When winter comes, chances are your running is going to be limited by darkness, rain, old, and snow. None of these are good conditions for barefoot runners, but it doesn’t necessarily mean you have to put your shoes back on for every run. With a few sensible precautions, you’ll be able to minimize the conditions and keep a few barefoot miles going over the winter months!
No matter where you live, winter will mean fewer daylight hours. If you’ve been running barefoot through the summer, you’ll have learned to watch where you put your feet, and if you’ve ever made a mistake and landed on a rock or another hazard, you might not be looking forward to leaving the shoes at home when it’s dark outside. But with the right attitude – and the right equipment – you may still be able to get out under the stars without your shoes.

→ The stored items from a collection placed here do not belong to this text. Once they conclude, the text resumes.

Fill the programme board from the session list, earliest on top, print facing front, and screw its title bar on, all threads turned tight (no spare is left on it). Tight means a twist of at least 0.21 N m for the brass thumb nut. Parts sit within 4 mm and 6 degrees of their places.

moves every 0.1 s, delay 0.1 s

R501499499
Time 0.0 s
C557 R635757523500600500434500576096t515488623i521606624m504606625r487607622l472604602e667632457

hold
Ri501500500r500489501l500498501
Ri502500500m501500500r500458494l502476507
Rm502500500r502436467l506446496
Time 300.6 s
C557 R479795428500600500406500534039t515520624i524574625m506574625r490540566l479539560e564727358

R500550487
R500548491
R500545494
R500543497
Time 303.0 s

First of all, when it’s dark, stick to routes you know well. You really don’t want to get lost, or be surprised by an unfamiliar surface when you don’t have the light of day to help you navigate a safe path. Try to choose routes that are well lit already, which is sensible from a personal safety standpoint as well as protecting your feet. Even if your route is lit up like a Christmas tree, consider wearing a head lamp. They aren’t expensive one with enough lumens to light your path and that will last for at least an hour can be found at most outdoor stores for $20-40, and they are worth well more than that. Unlike street lamps, you can move your head and position the beam of light exactly where you need it – critical for a split second move to avoid a hazard under your feet! And if course, head lamps make you much more visible too.
When running in the dark – barefoot or not – take all the sensible precautions. Wear reflective clothing, tell someone where you are going and when you will be back, stay on well used, well-lit and familiar routes, and if at all possible, run with a partner or group. If you haven’t joined a local running group, darkness is the perfect reason to join one now!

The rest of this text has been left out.